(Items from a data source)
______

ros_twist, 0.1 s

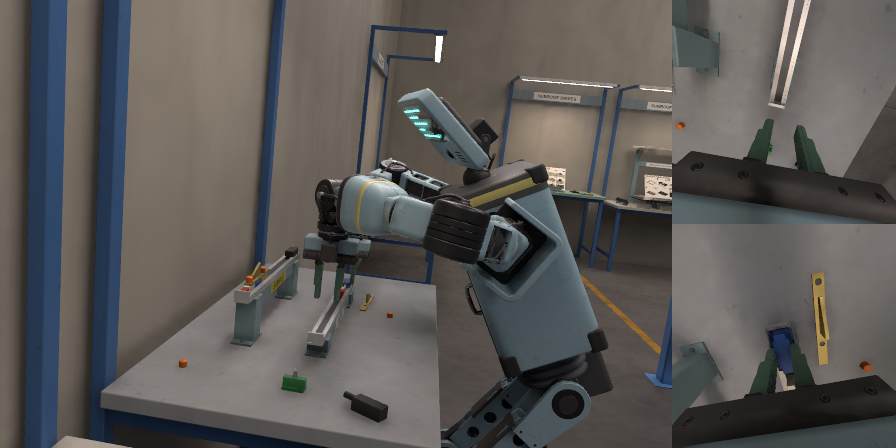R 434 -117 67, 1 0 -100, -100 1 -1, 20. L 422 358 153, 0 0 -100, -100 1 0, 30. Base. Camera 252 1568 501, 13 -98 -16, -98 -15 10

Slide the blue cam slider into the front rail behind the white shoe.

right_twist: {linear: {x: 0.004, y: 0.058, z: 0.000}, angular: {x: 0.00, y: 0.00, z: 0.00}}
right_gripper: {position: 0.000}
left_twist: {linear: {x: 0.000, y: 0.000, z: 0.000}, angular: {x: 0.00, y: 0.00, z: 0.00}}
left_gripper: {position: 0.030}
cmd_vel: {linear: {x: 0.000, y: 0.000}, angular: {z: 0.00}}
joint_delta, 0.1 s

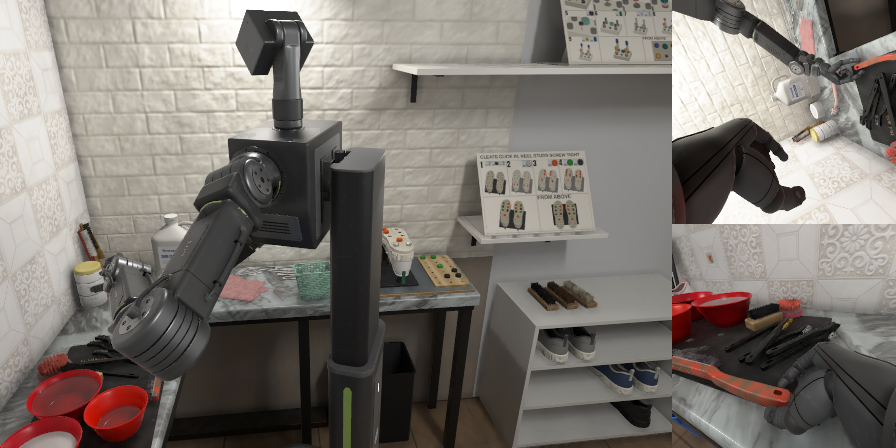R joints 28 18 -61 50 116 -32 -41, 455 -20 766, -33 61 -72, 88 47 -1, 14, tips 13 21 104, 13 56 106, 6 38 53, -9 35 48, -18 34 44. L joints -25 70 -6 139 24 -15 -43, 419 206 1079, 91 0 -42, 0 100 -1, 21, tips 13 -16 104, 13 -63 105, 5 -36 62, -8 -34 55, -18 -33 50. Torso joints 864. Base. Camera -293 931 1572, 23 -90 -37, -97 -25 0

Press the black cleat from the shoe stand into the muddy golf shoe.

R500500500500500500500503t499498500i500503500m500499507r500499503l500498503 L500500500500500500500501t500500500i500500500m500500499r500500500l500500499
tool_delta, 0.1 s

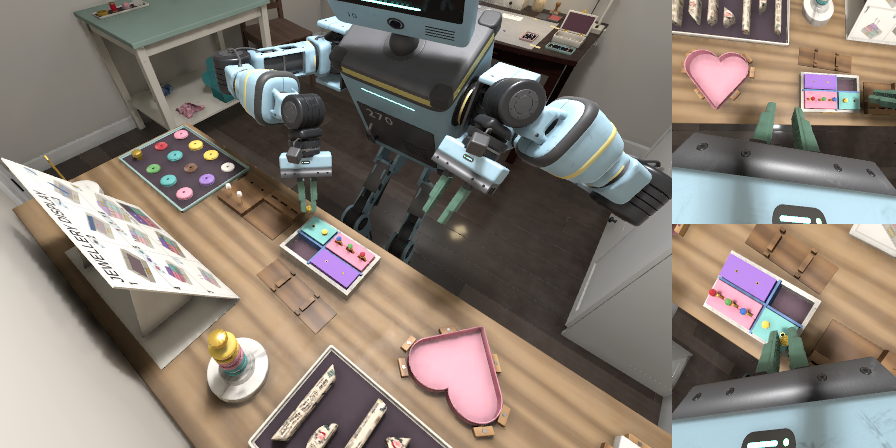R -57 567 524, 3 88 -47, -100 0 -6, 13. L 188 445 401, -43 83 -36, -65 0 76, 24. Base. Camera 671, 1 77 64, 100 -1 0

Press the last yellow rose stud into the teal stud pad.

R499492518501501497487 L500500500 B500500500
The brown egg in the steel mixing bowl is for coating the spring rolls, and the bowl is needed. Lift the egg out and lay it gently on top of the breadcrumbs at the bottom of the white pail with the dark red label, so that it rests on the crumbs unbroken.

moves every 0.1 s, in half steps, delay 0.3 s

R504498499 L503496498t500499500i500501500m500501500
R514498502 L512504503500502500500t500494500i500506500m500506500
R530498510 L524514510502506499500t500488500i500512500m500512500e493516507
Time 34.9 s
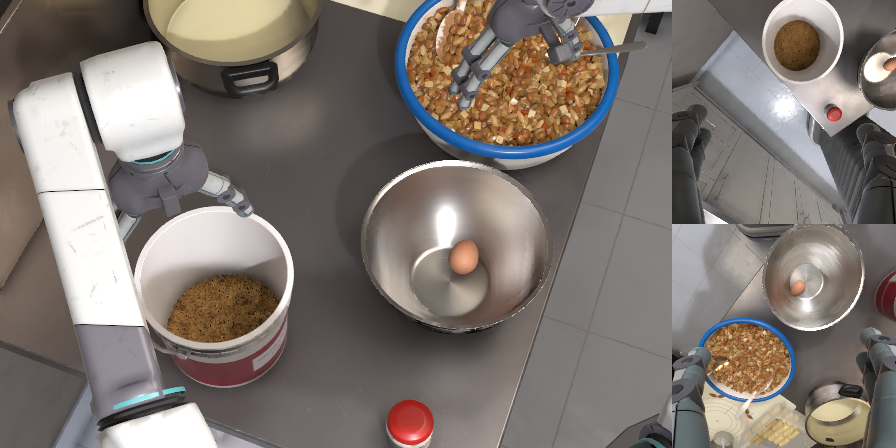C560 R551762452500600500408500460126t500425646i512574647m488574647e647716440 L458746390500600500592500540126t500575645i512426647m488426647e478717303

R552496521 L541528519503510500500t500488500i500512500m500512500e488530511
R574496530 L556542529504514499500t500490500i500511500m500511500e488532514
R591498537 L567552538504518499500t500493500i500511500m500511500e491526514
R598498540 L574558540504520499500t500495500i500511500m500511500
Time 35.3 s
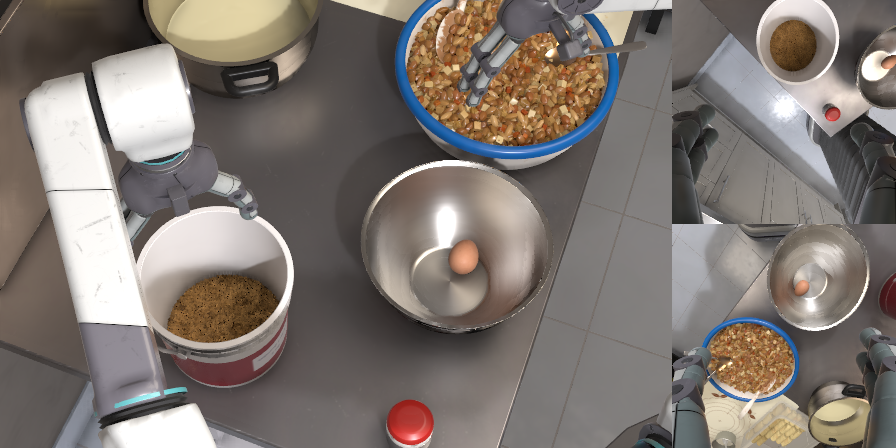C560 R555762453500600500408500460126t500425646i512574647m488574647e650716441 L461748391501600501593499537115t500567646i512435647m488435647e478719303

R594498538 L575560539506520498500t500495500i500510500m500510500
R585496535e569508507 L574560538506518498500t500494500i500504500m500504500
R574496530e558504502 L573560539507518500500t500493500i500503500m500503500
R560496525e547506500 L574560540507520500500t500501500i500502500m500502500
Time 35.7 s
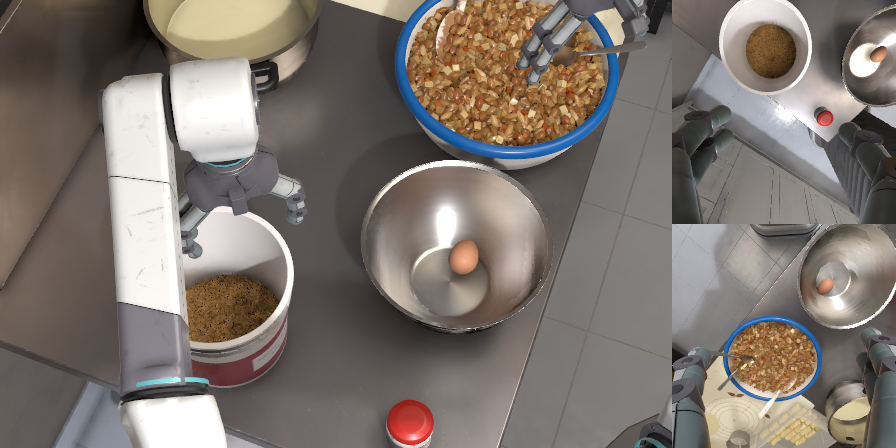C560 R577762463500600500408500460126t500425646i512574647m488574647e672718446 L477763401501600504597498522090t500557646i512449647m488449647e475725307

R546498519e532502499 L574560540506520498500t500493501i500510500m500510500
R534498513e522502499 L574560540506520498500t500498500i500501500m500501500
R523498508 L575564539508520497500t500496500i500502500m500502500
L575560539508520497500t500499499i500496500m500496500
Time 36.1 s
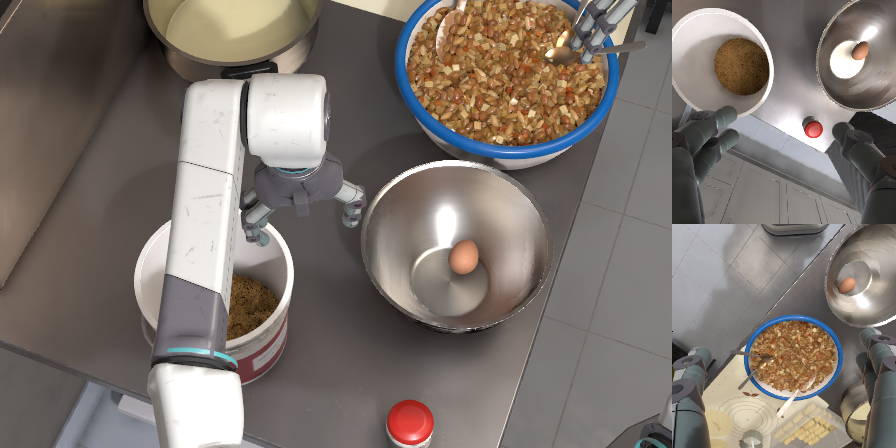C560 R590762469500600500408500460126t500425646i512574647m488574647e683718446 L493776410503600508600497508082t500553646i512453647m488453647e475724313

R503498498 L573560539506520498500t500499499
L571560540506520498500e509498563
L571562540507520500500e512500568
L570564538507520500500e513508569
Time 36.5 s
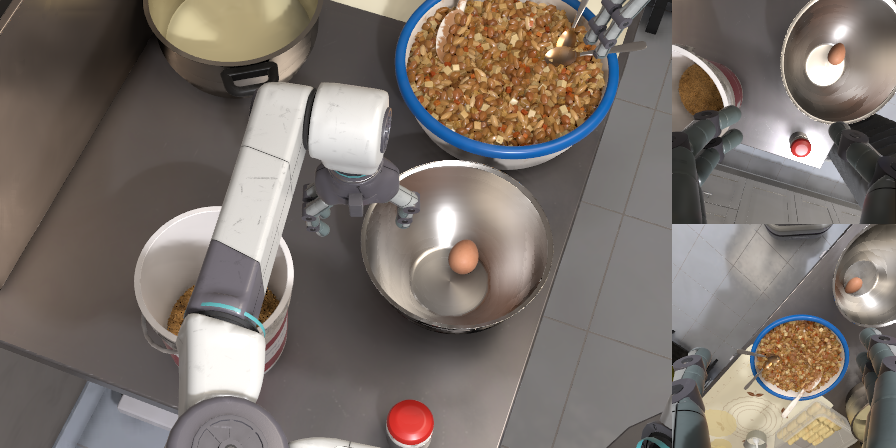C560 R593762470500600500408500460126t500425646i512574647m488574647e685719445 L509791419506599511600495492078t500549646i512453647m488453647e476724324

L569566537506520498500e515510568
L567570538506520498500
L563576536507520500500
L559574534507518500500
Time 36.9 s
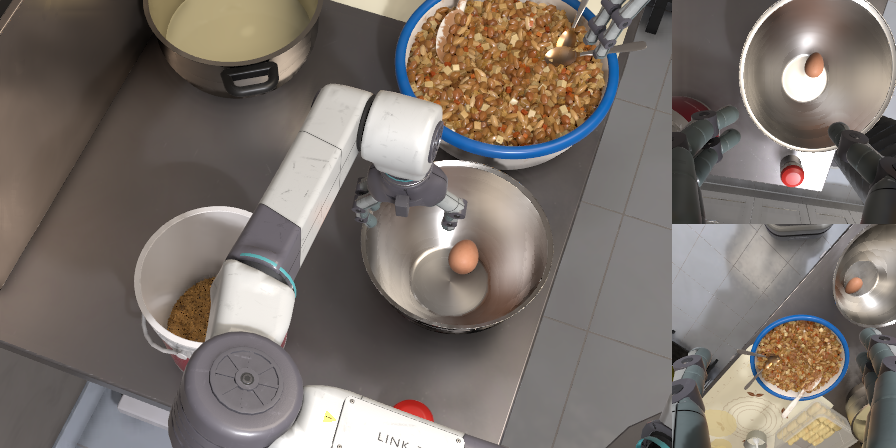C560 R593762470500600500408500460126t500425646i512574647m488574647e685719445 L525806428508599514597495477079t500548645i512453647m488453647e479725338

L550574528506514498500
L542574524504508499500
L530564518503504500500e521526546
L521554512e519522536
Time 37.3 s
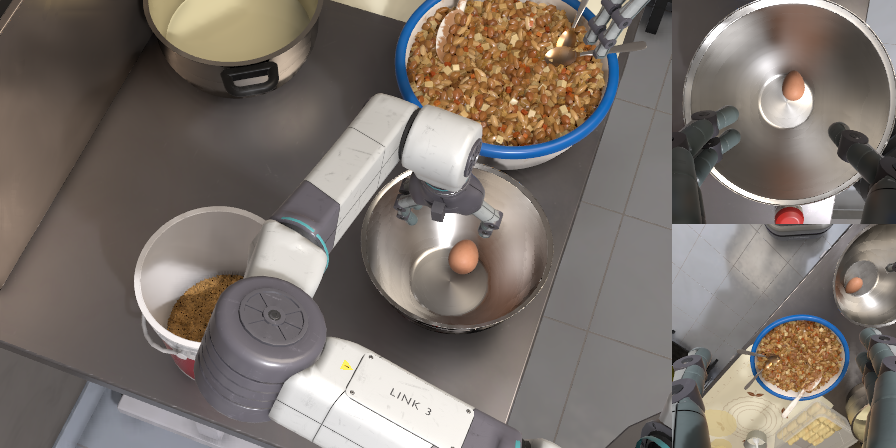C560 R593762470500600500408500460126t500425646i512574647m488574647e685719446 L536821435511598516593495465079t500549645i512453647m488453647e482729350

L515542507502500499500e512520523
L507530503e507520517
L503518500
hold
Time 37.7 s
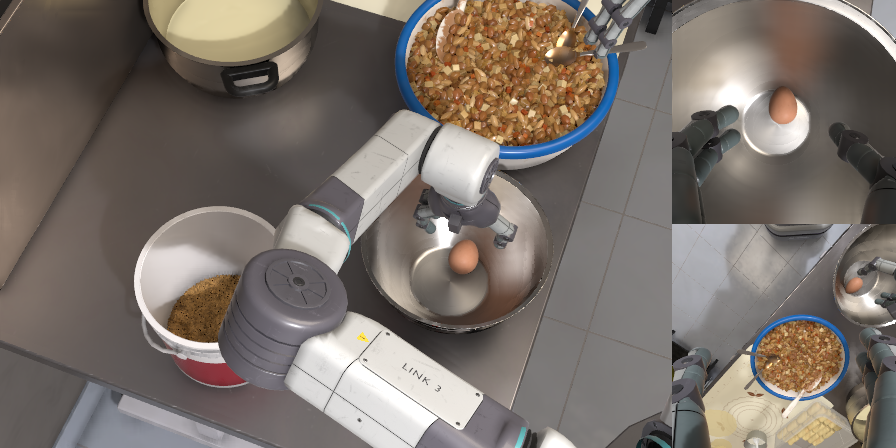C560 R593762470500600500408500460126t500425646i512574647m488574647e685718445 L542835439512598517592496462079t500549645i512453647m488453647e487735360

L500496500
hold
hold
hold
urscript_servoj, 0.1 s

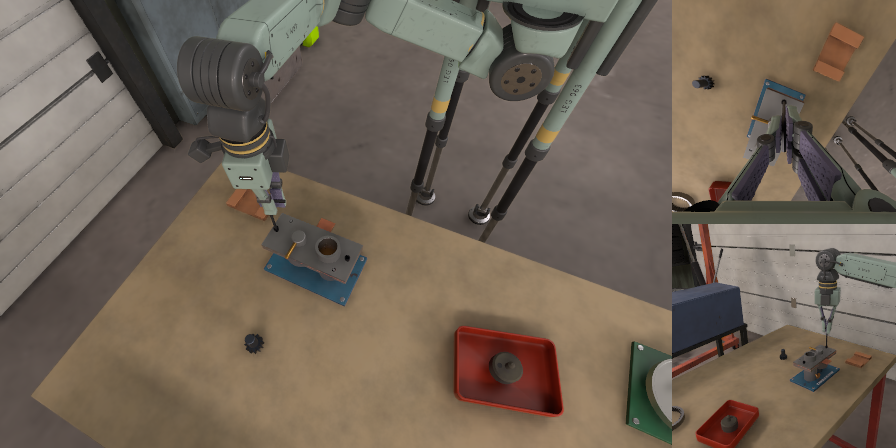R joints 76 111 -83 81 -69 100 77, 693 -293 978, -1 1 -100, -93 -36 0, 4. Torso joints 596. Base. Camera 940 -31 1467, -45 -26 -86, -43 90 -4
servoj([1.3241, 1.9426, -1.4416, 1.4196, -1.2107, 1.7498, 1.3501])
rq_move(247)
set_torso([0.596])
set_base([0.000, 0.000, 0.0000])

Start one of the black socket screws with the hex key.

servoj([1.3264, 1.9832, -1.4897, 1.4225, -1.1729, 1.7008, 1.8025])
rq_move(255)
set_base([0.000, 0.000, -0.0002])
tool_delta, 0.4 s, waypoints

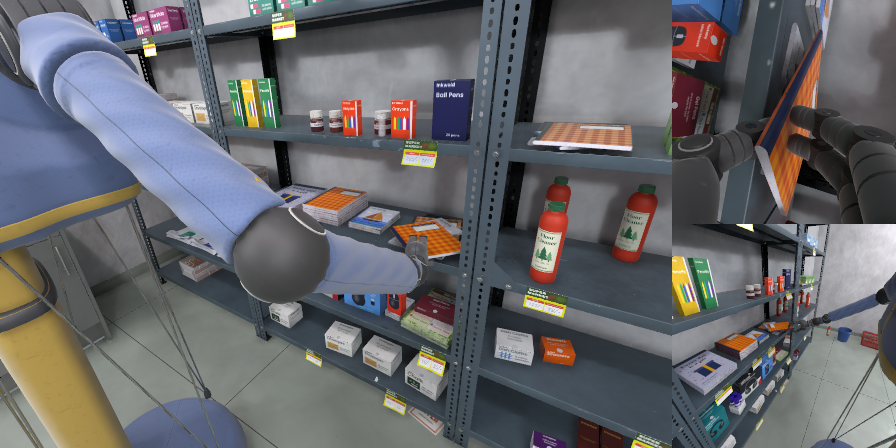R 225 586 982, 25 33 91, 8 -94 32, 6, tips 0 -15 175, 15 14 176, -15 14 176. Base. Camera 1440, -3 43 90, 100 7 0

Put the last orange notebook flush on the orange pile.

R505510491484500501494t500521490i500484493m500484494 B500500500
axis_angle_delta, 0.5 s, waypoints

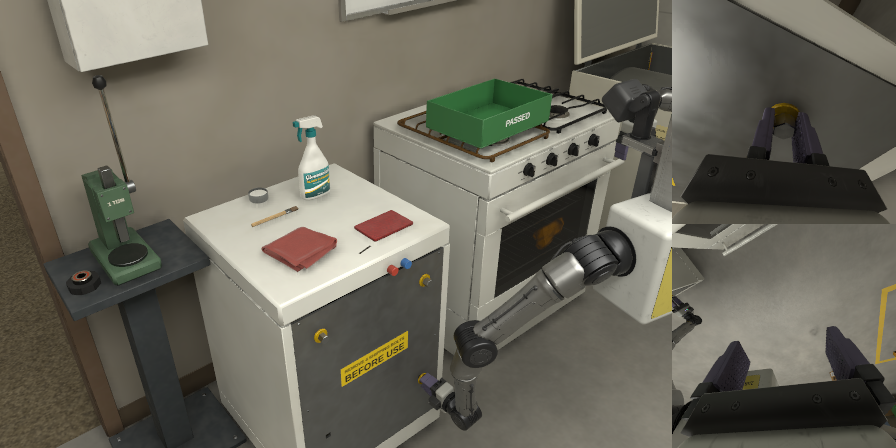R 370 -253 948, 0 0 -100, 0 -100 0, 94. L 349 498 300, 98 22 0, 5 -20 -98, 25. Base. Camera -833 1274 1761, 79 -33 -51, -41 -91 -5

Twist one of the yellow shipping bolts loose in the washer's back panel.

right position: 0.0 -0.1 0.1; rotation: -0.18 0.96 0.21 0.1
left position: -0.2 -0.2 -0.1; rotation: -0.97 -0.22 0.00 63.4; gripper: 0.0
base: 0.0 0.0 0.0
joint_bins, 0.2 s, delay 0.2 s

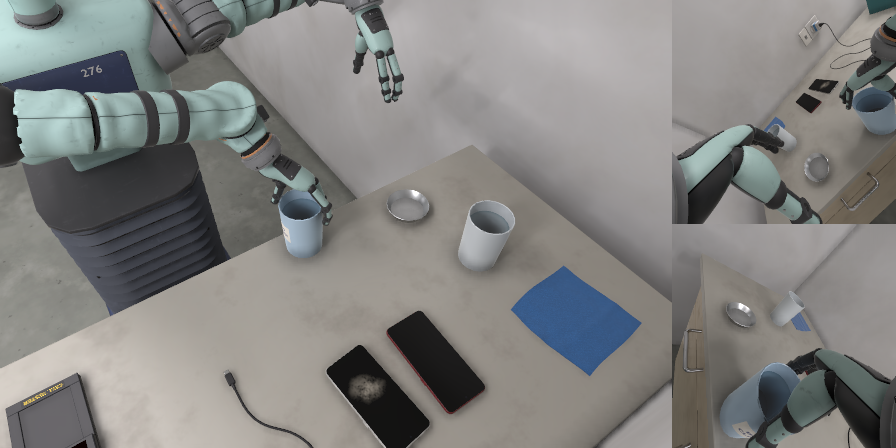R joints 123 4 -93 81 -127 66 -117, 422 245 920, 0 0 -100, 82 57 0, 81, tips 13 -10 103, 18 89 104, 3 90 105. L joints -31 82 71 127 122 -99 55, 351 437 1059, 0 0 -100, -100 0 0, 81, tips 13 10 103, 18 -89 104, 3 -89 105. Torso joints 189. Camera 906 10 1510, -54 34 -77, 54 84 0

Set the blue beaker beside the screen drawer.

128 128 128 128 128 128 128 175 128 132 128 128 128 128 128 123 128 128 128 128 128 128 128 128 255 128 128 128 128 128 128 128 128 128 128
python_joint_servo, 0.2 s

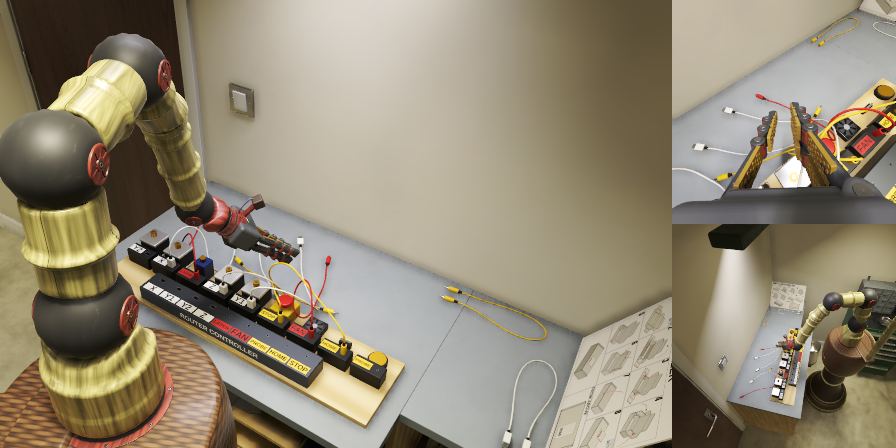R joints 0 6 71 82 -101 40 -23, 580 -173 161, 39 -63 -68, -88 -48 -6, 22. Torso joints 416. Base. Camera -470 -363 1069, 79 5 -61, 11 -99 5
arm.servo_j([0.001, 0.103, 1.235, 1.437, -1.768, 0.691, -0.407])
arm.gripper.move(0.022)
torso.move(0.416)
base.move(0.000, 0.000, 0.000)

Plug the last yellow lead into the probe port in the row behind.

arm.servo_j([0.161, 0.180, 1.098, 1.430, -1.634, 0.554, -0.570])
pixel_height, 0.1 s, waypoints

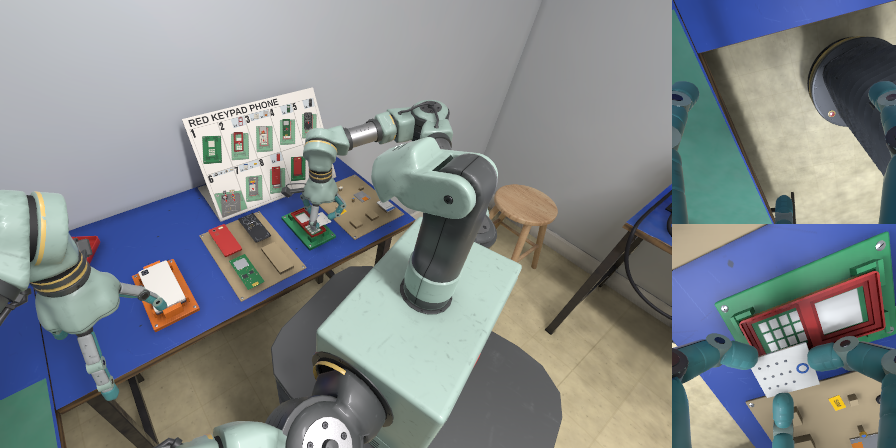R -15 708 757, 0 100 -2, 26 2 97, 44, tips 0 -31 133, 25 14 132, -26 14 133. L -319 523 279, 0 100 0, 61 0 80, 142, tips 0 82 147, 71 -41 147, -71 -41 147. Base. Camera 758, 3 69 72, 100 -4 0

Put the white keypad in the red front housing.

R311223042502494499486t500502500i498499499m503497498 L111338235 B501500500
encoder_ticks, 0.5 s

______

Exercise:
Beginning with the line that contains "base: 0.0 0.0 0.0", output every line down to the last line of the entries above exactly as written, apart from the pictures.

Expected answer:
base: 0.0 0.0 0.0
joint_bins, 0.2 s, delay 0.2 s

R joints 123 4 -93 81 -127 66 -117, 422 245 920, 0 0 -100, 82 57 0, 81, tips 13 -10 103, 18 89 104, 3 90 105. L joints -31 82 71 127 122 -99 55, 351 437 1059, 0 0 -100, -100 0 0, 81, tips 13 10 103, 18 -89 104, 3 -89 105. Torso joints 189. Camera 906 10 1510, -54 34 -77, 54 84 0

Set the blue beaker beside the screen drawer.

128 128 128 128 128 128 128 175 128 132 128 128 128 128 128 123 128 128 128 128 128 128 128 128 255 128 128 128 128 128 128 128 128 128 128
python_joint_servo, 0.2 s

R joints 0 6 71 82 -101 40 -23, 580 -173 161, 39 -63 -68, -88 -48 -6, 22. Torso joints 416. Base. Camera -470 -363 1069, 79 5 -61, 11 -99 5
arm.servo_j([0.001, 0.103, 1.235, 1.437, -1.768, 0.691, -0.407])
arm.gripper.move(0.022)
torso.move(0.416)
base.move(0.000, 0.000, 0.000)

Plug the last yellow lead into the probe port in the row behind.

arm.servo_j([0.161, 0.180, 1.098, 1.430, -1.634, 0.554, -0.570])
pixel_height, 0.1 s, waypoints

R -15 708 757, 0 100 -2, 26 2 97, 44, tips 0 -31 133, 25 14 132, -26 14 133. L -319 523 279, 0 100 0, 61 0 80, 142, tips 0 82 147, 71 -41 147, -71 -41 147. Base. Camera 758, 3 69 72, 100 -4 0

Put the white keypad in the red front housing.

R311223042502494499486t500502500i498499499m503497498 L111338235 B501500500
encoder_ticks, 0.5 s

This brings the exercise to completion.